Kross will appear at a press conference during the Veeps premiere, another signal that MLW is treating this launch as a significant moment. The promotion is betting that there's an audience hungry for wrestling that operates by different rules, that prioritizes storytelling and performer input over corporate consistency. Whether that audience exists at the scale MLW needs remains to be seen. But for Kross, the answer is already clear: he's found a place where the work he does matters in ways it hasn't before.
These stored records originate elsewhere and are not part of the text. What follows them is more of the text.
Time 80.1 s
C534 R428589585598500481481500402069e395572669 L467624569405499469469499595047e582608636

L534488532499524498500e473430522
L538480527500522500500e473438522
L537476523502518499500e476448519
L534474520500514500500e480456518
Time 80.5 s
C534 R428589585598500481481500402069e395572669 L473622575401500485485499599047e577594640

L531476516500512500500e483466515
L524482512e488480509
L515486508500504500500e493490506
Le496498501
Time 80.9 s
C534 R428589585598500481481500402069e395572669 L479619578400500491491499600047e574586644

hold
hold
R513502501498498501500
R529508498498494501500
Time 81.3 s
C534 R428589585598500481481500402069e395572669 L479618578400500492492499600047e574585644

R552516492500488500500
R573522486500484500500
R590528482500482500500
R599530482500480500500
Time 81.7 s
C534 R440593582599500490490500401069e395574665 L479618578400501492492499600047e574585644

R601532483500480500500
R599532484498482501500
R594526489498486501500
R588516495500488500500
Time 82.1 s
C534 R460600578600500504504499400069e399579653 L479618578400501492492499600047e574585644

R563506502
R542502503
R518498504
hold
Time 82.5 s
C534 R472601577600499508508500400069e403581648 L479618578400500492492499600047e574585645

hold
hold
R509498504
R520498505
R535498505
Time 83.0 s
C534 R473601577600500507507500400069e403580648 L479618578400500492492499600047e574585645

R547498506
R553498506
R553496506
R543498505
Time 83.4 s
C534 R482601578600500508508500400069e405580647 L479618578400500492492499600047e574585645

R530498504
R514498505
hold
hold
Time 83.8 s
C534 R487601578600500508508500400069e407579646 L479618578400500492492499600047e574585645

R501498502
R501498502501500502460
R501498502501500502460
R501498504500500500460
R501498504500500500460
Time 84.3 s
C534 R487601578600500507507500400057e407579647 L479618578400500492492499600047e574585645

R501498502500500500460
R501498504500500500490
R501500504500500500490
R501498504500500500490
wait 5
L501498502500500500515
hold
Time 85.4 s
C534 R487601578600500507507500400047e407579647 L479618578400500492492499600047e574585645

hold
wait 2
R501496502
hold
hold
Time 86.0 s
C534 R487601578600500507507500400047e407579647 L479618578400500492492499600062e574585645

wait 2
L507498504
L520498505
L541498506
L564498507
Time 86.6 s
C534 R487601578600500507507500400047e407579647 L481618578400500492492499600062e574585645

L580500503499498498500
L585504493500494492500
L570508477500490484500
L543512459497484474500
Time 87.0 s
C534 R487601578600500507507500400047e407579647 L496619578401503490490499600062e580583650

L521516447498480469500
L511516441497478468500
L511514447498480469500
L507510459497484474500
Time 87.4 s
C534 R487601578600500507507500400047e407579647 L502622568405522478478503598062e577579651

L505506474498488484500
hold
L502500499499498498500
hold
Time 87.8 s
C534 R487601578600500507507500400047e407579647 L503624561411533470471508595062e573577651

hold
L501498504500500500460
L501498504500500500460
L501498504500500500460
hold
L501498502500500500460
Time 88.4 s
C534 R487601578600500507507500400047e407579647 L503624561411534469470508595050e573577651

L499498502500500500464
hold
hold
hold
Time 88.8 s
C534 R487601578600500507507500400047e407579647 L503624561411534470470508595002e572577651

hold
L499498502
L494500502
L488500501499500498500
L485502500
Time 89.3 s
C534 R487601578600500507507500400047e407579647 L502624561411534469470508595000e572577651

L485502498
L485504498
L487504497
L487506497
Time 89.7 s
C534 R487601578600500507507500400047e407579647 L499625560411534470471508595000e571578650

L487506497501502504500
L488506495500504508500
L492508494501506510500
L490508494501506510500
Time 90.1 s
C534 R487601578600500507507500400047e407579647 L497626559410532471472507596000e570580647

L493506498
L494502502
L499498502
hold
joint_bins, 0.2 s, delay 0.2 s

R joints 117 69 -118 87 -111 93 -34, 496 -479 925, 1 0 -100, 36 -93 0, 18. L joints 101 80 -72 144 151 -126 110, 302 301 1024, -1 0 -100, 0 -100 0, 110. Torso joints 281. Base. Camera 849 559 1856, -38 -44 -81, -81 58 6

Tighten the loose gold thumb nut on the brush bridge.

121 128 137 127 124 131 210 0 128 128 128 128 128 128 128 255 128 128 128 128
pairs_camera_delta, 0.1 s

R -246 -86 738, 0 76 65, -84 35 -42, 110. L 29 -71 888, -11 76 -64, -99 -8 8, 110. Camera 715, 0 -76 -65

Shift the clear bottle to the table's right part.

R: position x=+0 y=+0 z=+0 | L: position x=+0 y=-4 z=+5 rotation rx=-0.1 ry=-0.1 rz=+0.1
I've put on some of my best performances, probably of my entire career, with MLW. Just being afforded the time to go out there, main event and have basically the creative liberties to be able to tell people the stories that I believe they want to see.
— Killer Kross
The creative freedom that all of us have as performers there is virtually unlimited. We can really lean into what we know that crowd wants to see out of us as performers and create something together that people want to watch.
— Killer Kross
La Conversación del Hearth Otra perspectiva de la historia
Inventor

You've worked in bigger promotions before. What's actually different about the creative process at MLW?

Model

The difference is that you're not executing someone else's vision from a script. You're building the story together with the company. If you have an idea about how your character should evolve or what a match should become, there's actually space to develop it.

Inventor

But doesn't every wrestler say they want creative freedom? How is MLW actually delivering on that?

Model

Because they're not operating under the same corporate guidelines as the bigger companies. There's no rulebook you're breaking if you take a match in an unexpected direction. The only constraint is whether it makes sense and whether you can execute it safely.

Inventor

So it's less about what the audience wants and more about what the wrestlers think the audience wants?

Model

It's both. The wrestlers know their characters better than anyone. They know what resonates. When you trust performers to make those calls, you get more authentic storytelling because it's coming from people who understand the material deeply.

Inventor

The roster has people from all over the world. Does that diversity actually matter for the storytelling?

Model

It matters enormously. You've got lucha libre wrestlers, American veterans, international talent—they bring completely different approaches to the ring. When you let them work in their own style rather than forcing everyone into the same mold, the matches become more interesting because the contrasts are real.

Inventor

Is this sustainable? Can a smaller promotion really compete by offering creative freedom when bigger companies have bigger budgets?

Model

That's the question MLW is answering right now. The bet is that there's an audience that values the storytelling and the authenticity more than they value the production budget. We'll know pretty quickly on Veeps.